AIXI Generalizations
The AIXI agent optimizes a reward signal, which carries obvious existential risks: barring embeddedness issues it probably wireheads and then eliminates all threats however distant[3]. We want to argue that optimizing most naive or carelessly chosen utility functions is also an existential risk, but to do this we need a generalized definition of AIXI. Considering how much ink has been spilled on this topic, I profoundly hope that the problems stated here already have published solutions I am simply unaware of. Philosophical questions aside, the primary importance of these problems is to form a bridge from the preceding theoretical results to the following practical considerations.
Scaffolding the Universal Distribution
Since at least Bostrom's "Superintelligence", A.I. safety researchers have considered the possibility of a non-agentic oracle A.I. which could be used to answer queries without acquiring any goals of its own. Recently, there has been extensive debate about whether pretrained foundation models fall into this category (e.g. goal agnosticism and simulators) or give rise to their own optimization daemons. See also Michael Cohen's argument that imitation learning is existentially safe. I am not directly concerned with this question here; instead I want to consider the safety implications of oracle access to a "correct" approximation of the universal distribution[5]. Given such a tool, can we pursue our goals more effectively? We could naturally construct an AIXI approximation[6] using the universal distribution to optimize a reward signal but it would probably kill us and then wirehead, so that isn't a wise plan. Are there better ideas, such as some form of cyborgism?
Embedded Versions of AIXI
I am actively working to understand embedded versions of AIXI. One motivation for this is that it should inform our timelines - if simple variations of AIXI automatically work in the embedded setting (as weakly suggested by my proposed patch for the anvil problem) we should expect LLM agents to become competent sooner. This is a very subtle topic and my thinking is still in early enough exploratory stages that I am not prepared to construct a list of explicit mathematical problems.

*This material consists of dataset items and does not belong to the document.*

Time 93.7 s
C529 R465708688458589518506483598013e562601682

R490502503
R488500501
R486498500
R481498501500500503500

On this note, I would be interested in dialogues with researchers working on singular learning theory, logical induction, and infra-Bayesianism about why these are relevant to safety - it seems to me that at least the first two are more important for building self-improving A.I. systems than understanding superintelligence. An aligned superintelligence could figure out safe self-improvement on its own, so I don't view this as an essential step. It seems to be primarily relevant for the lost MIRI dream of rapidly building a friendly A.I. based on pure math before anyone else can do it with massive blind compute.
I think the more common term is "Sierpinksi-Dynkin's π-σ theorem."

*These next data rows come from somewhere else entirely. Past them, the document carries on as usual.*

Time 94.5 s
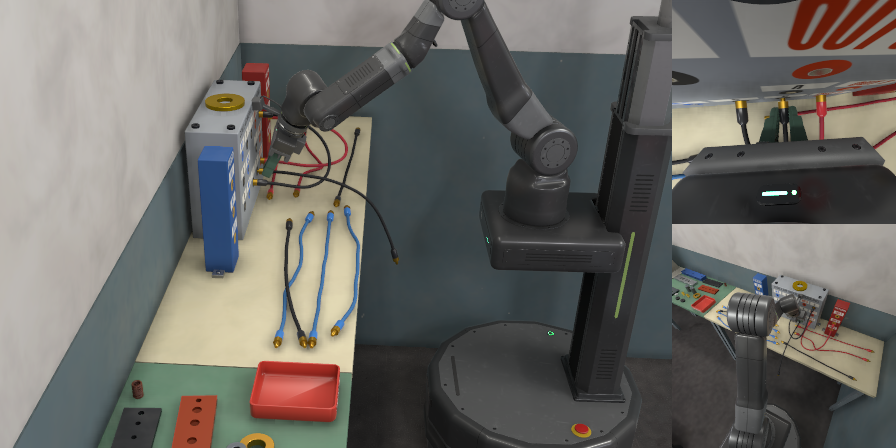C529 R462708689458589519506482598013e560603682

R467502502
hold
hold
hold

Because of temporal discounting, the order is to first eliminate serious threats, then wirehead, then eliminate distant threats
Perhaps Amanda Askell or Samuel Alexander would care about more exotic values but infinity is infinite enough for me.

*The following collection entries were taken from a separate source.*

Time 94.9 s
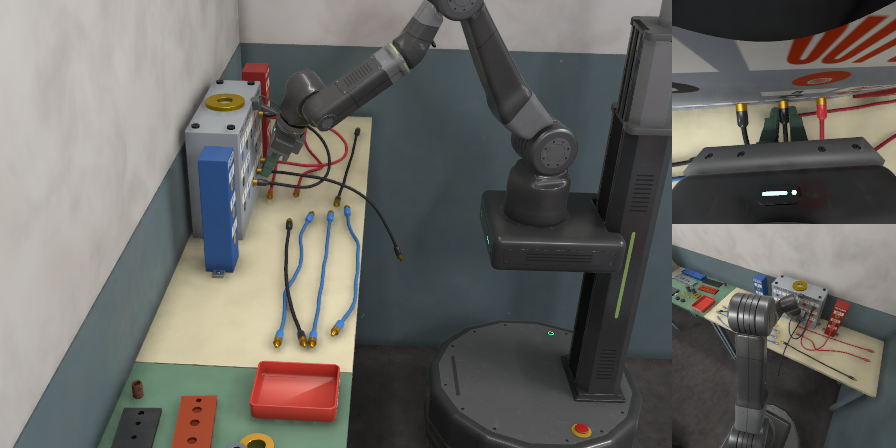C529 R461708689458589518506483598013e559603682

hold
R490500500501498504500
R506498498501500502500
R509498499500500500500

Yes, I know that there are arguments suggesting the universal distribution is malign. Personally I think this is unlikely to matter in practice, but in any case it's more of an "inner optimization" problem that I will not focus on here.
Technically, AIXI uses a different belief distribution that is explicitly over interactive environments. I suspect that a competent AIXI approximation can still be hacked together given access to the universal distribution - in fact I have built one that uses this (normalized) universal distribution approximation as belief distribution and learns to play simple games. But theoretical justification is missing.